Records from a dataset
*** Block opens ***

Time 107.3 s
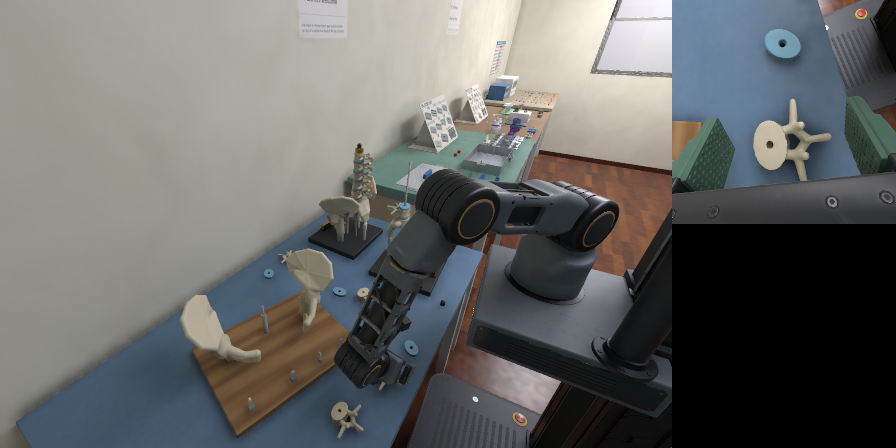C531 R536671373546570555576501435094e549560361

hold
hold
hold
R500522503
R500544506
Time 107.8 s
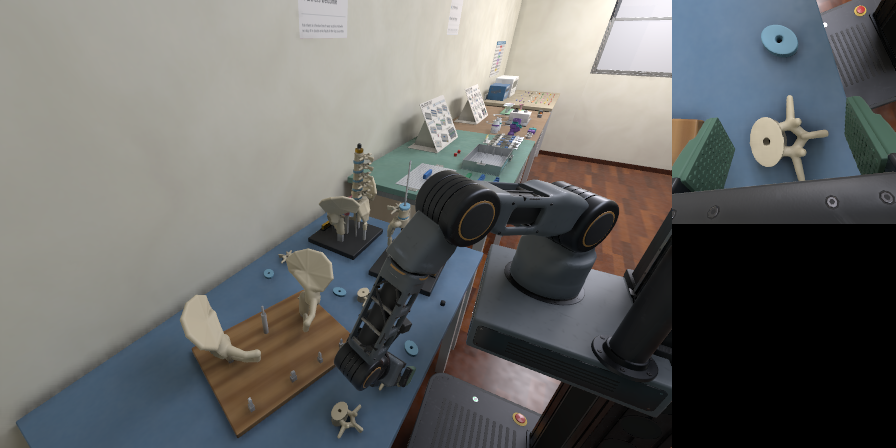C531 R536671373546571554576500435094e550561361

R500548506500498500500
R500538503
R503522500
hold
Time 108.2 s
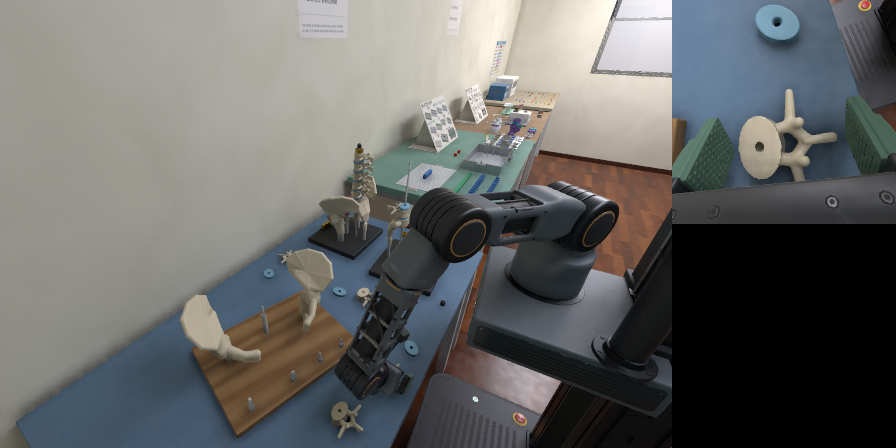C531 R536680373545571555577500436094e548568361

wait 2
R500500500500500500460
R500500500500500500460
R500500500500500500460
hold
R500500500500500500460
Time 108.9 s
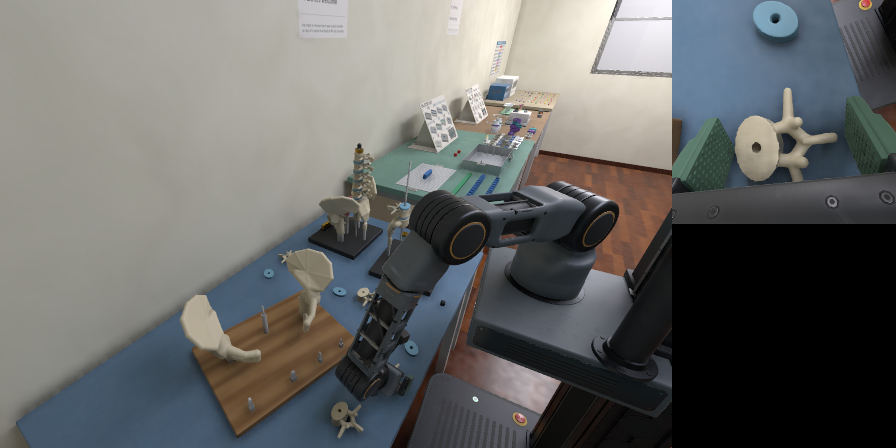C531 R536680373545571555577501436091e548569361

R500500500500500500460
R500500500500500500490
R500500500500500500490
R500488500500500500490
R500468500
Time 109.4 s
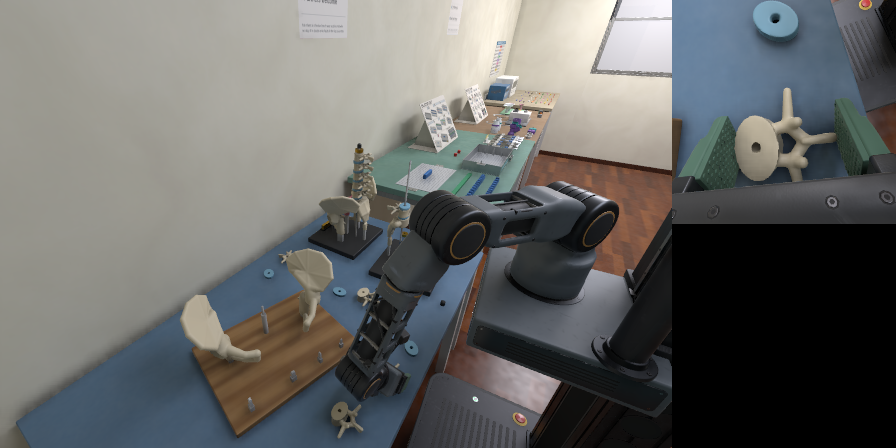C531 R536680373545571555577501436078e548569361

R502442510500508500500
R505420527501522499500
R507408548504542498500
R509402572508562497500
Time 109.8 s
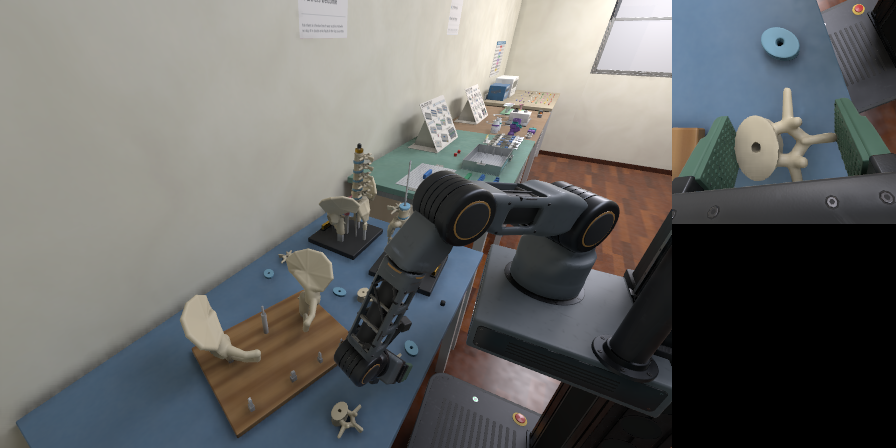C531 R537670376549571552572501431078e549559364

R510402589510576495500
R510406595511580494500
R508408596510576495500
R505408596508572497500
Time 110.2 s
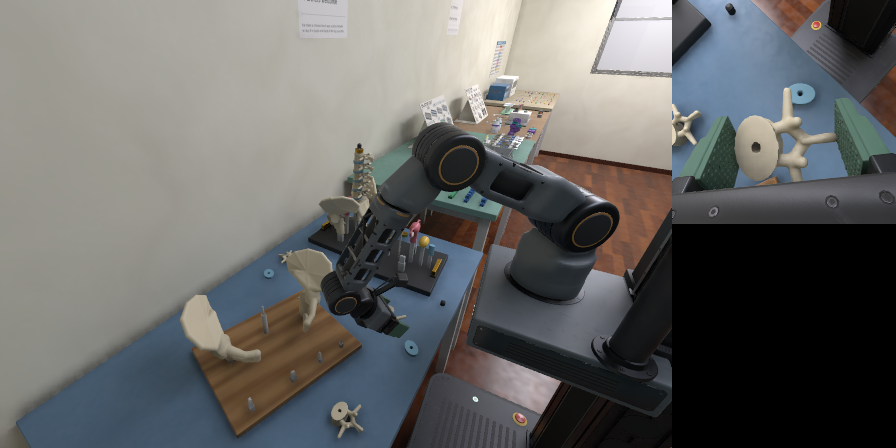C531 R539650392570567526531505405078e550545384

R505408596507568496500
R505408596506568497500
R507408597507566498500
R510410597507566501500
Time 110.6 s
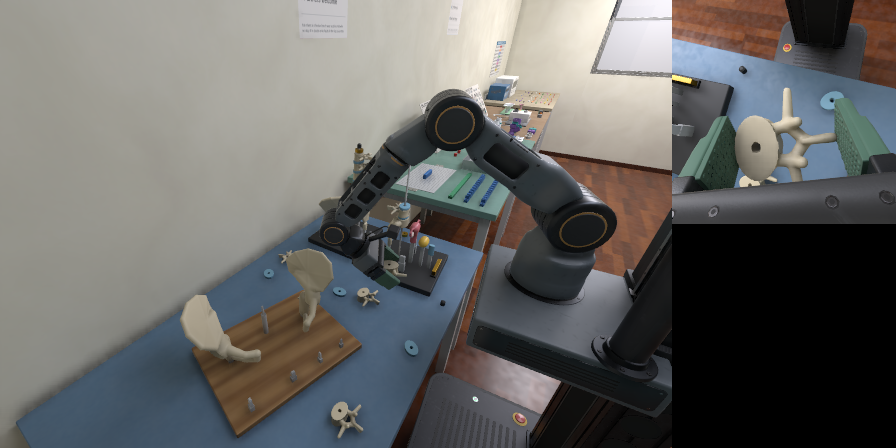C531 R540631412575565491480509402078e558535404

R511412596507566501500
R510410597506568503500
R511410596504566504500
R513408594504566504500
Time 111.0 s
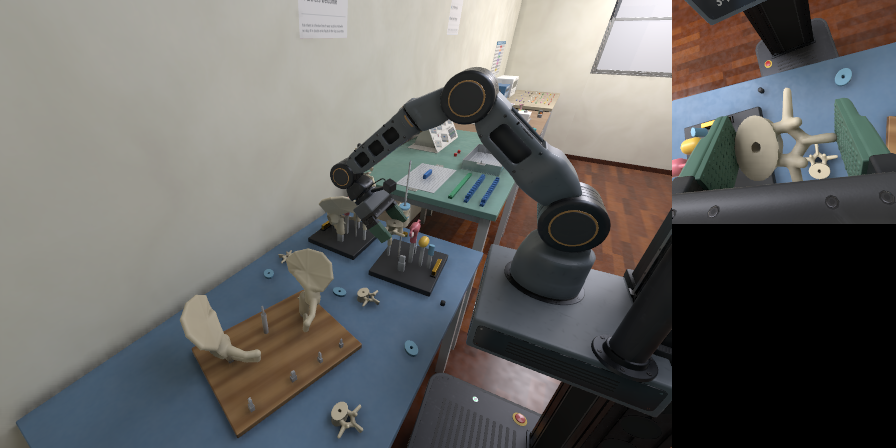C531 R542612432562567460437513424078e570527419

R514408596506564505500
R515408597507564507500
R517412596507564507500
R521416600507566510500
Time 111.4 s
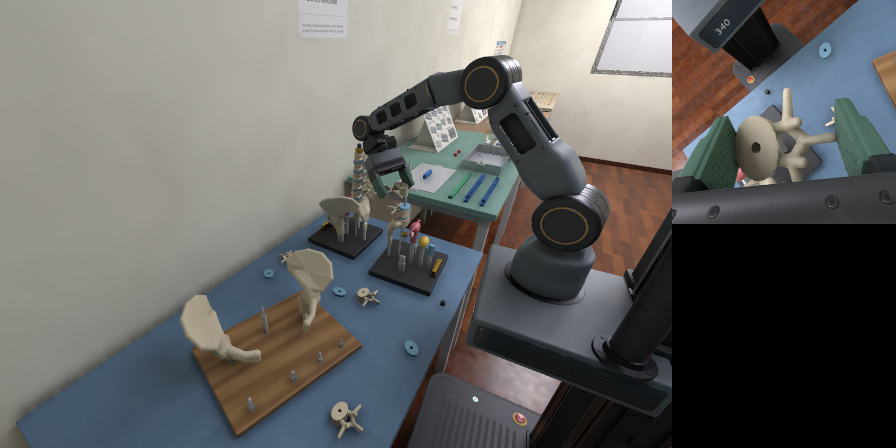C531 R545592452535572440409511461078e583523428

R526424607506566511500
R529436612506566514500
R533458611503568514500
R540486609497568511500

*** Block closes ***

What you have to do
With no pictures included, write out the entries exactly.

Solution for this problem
Time 107.3 s
C531 R536671373546570555576501435094e549560361

hold
hold
hold
R500522503
R500544506
Time 107.8 s
C531 R536671373546571554576500435094e550561361

R500548506500498500500
R500538503
R503522500
hold
Time 108.2 s
C531 R536680373545571555577500436094e548568361

wait 2
R500500500500500500460
R500500500500500500460
R500500500500500500460
hold
R500500500500500500460
Time 108.9 s
C531 R536680373545571555577501436091e548569361

R500500500500500500460
R500500500500500500490
R500500500500500500490
R500488500500500500490
R500468500
Time 109.4 s
C531 R536680373545571555577501436078e548569361

R502442510500508500500
R505420527501522499500
R507408548504542498500
R509402572508562497500
Time 109.8 s
C531 R537670376549571552572501431078e549559364

R510402589510576495500
R510406595511580494500
R508408596510576495500
R505408596508572497500
Time 110.2 s
C531 R539650392570567526531505405078e550545384

R505408596507568496500
R505408596506568497500
R507408597507566498500
R510410597507566501500
Time 110.6 s
C531 R540631412575565491480509402078e558535404

R511412596507566501500
R510410597506568503500
R511410596504566504500
R513408594504566504500
Time 111.0 s
C531 R542612432562567460437513424078e570527419

R514408596506564505500
R515408597507564507500
R517412596507564507500
R521416600507566510500
Time 111.4 s
C531 R545592452535572440409511461078e583523428

R526424607506566511500
R529436612506566514500
R533458611503568514500
R540486609497568511500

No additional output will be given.